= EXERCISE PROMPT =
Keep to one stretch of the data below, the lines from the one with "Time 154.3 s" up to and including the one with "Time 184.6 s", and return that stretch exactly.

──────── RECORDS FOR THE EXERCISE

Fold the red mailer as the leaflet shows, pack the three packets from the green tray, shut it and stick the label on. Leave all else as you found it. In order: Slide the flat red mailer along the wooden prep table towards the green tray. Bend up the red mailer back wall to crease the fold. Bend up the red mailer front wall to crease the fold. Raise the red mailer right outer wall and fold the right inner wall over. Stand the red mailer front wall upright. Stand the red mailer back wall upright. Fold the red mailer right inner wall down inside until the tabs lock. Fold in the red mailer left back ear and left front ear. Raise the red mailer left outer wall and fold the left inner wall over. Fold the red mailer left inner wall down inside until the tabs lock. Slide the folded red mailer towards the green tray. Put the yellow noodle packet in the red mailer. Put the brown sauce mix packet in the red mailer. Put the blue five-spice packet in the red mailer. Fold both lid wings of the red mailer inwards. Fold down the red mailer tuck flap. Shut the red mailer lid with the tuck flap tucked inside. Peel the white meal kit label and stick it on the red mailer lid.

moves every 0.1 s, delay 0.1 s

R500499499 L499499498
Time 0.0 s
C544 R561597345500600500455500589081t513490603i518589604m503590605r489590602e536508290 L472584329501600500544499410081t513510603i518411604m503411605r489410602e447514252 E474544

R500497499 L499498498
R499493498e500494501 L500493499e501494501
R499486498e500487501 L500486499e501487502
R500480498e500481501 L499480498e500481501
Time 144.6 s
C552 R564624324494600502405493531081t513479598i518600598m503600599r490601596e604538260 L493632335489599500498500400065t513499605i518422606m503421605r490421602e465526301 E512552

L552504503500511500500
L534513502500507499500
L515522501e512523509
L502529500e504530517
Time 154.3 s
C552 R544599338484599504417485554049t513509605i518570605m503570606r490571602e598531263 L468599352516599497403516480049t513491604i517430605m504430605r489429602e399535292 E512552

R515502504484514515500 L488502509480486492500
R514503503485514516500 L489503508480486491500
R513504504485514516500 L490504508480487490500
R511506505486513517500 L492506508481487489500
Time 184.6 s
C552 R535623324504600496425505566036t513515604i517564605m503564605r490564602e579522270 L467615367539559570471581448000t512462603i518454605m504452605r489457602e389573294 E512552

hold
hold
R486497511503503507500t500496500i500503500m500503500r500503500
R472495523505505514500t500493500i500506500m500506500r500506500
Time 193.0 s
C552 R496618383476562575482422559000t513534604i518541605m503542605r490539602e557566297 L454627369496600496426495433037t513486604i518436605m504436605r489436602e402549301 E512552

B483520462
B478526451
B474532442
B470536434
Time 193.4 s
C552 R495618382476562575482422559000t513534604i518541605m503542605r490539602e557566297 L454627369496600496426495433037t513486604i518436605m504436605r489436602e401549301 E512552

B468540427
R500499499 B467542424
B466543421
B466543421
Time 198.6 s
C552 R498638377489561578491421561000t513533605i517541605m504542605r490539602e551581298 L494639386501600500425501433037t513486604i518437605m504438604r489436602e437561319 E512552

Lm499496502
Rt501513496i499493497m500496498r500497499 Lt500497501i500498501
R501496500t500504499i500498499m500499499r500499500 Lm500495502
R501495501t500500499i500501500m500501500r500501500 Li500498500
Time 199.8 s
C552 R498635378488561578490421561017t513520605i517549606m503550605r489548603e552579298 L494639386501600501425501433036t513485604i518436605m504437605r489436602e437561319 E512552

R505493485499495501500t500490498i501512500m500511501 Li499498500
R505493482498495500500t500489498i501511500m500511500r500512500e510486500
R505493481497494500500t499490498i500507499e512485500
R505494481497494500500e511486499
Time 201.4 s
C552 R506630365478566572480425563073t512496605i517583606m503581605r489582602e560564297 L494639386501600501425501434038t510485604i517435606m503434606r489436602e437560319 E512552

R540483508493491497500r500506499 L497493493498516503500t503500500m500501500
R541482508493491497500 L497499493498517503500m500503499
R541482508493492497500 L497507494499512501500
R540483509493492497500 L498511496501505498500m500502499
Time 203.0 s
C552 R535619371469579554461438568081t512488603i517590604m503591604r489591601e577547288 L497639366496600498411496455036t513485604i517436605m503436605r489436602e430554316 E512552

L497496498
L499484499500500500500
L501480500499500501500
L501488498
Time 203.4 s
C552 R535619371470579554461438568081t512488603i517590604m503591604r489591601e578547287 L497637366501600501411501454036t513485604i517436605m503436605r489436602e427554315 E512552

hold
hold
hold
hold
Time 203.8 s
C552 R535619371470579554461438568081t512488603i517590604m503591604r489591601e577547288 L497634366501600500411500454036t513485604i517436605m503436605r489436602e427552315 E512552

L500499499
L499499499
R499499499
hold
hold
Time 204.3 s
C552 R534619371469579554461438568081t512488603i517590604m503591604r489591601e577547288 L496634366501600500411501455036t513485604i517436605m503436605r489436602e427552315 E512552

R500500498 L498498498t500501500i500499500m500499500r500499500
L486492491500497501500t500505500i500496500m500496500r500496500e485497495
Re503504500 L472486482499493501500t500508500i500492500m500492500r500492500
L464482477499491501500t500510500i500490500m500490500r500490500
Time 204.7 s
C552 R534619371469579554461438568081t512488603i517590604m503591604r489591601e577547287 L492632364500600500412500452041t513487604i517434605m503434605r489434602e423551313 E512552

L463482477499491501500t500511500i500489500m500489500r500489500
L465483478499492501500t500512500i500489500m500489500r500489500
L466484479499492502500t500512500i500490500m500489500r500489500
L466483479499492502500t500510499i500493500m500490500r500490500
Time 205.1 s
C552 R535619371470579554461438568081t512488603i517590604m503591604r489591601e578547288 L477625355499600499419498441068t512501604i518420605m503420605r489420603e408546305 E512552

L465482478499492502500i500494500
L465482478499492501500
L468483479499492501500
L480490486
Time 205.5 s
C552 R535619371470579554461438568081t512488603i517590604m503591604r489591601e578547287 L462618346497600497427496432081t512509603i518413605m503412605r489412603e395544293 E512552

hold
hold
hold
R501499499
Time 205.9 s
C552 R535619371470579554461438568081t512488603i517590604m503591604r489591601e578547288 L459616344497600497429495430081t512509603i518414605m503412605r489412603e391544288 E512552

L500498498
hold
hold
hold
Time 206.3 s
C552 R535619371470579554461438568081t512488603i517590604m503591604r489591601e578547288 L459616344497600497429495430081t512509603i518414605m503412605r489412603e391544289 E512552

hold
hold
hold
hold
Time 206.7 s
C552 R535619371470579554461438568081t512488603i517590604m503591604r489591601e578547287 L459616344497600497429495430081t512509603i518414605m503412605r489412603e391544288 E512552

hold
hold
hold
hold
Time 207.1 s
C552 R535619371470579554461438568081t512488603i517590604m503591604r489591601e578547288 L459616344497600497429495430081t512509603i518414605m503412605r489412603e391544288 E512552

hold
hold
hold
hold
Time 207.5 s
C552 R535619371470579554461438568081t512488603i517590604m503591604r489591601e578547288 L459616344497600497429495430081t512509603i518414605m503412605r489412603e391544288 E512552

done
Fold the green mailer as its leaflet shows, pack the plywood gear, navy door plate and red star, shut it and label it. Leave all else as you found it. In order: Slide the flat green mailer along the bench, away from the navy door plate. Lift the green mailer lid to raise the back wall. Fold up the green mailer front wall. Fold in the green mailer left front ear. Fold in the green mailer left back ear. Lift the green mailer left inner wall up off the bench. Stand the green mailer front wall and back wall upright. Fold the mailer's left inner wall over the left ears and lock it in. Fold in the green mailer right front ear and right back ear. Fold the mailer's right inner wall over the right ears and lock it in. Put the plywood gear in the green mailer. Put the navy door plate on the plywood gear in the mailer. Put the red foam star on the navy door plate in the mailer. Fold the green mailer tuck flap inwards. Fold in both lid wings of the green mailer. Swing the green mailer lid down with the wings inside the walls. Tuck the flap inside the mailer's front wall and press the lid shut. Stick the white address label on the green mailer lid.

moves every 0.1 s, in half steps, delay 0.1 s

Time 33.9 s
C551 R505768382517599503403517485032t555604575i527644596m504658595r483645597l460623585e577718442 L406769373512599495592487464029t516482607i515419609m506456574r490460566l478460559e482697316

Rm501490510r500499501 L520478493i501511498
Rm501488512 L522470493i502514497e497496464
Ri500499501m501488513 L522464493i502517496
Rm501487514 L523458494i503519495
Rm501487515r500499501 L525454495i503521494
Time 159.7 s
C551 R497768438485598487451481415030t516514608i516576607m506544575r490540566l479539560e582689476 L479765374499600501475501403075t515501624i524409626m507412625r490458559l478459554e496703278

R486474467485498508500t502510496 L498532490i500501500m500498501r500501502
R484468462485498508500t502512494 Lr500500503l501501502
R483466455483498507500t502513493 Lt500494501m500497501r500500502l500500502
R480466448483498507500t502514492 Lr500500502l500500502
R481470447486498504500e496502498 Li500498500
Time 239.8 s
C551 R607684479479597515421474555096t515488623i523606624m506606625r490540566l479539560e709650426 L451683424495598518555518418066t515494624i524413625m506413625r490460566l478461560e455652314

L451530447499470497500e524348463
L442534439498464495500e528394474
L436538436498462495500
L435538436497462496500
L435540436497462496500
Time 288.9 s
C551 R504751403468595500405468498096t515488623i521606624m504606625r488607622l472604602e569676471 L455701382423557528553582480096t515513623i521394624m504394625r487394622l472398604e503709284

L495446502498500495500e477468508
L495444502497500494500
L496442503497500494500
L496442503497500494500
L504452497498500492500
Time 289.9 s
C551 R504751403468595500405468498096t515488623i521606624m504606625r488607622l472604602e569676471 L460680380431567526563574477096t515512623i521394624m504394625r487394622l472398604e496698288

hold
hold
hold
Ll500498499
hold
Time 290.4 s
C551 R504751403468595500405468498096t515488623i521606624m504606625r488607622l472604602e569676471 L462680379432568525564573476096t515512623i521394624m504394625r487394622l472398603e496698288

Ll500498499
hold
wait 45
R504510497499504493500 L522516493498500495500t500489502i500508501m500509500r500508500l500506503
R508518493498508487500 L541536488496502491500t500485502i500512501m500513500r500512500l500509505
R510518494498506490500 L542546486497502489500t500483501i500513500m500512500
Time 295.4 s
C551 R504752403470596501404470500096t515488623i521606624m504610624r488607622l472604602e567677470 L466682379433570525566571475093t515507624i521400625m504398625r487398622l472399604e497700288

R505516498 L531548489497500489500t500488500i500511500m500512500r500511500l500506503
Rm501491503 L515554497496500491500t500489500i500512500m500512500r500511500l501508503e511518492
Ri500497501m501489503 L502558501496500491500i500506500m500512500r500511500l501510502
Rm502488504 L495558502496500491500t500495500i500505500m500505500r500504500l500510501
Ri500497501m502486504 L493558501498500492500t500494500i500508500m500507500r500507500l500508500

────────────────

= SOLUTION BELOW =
Time 154.3 s
C552 R544599338484599504417485554049t513509605i518570605m503570606r490571602e598531263 L468599352516599497403516480049t513491604i517430605m504430605r489429602e399535292 E512552

R515502504484514515500 L488502509480486492500
R514503503485514516500 L489503508480486491500
R513504504485514516500 L490504508480487490500
R511506505486513517500 L492506508481487489500
Time 184.6 s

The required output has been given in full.